The truth is, if I had to ask art professionals on Fiverr for "beautiful art photography of multiple characters doing different actions", it would be difficult and expensive for them too! And worse, you would get one set of pictures for your money and if you weren't satisfied, you're shit out of luck! On my PC, Stable Diffusion can crank out > 1000 unique pictures per hour until I'm satisfied.

2 comments

> My partner works in design and her design teams have jumped all in on using Stable Diffusion in their workflows, something that is effectively in "version 1." For concept art especially it is incredibly useful.

I do agree if you are coming from the angle of "I need concept art of a surreal alien techbase for a sci-fi movie[0]" then SD&co are super useful.
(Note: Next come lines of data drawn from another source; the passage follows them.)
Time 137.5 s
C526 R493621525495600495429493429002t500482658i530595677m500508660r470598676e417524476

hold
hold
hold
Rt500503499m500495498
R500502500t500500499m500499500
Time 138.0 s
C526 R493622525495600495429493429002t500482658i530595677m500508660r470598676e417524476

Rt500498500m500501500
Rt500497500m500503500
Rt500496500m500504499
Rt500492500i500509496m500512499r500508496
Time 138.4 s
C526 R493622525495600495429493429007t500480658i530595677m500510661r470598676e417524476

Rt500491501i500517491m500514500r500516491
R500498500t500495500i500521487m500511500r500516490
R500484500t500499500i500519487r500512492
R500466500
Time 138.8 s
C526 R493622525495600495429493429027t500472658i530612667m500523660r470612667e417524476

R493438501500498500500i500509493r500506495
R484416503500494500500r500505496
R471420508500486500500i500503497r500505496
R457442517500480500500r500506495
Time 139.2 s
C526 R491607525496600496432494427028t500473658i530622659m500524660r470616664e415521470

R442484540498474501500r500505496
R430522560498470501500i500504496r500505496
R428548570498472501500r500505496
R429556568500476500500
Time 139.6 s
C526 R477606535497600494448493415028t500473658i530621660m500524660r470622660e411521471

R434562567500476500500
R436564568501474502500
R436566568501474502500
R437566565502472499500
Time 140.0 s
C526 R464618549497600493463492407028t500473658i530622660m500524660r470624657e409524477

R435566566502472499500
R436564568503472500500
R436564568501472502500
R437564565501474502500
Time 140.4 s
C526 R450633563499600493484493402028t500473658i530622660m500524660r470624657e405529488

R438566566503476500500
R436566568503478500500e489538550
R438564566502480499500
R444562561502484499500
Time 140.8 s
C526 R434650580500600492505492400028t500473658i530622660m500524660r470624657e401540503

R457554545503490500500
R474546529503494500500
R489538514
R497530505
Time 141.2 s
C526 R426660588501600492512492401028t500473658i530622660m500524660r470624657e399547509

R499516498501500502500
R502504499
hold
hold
I'm not saying they don't have their uses. But those uses are a lot more limited than people seem to appreciate.

> I think you're shifting the goalposts to what success is here to be quite frank. "The model needs me to be able to specify multiple characters in a scene all performing different actions."

Having multiple, different characters in a picture/scene interacting in some way is not an uncommon, unrealistic requirement.

[0] high res, 4k, 8k frostbite engine, by greg rutkowski, by artgerm, incredibly detailed, masterpiece.

As far as I can tell, it is possible to draw such a scene by adding in the pieces and using the tools to paper over the boundaries and integrate those elements. It takes much more work than just generation but maybe one fiftieth to one hundredth of the work necessary for classic illustration.
It reminds me of one scene in I, Robot (2004)

https://www.youtube.com/watch?v=KfAHbm7G2R0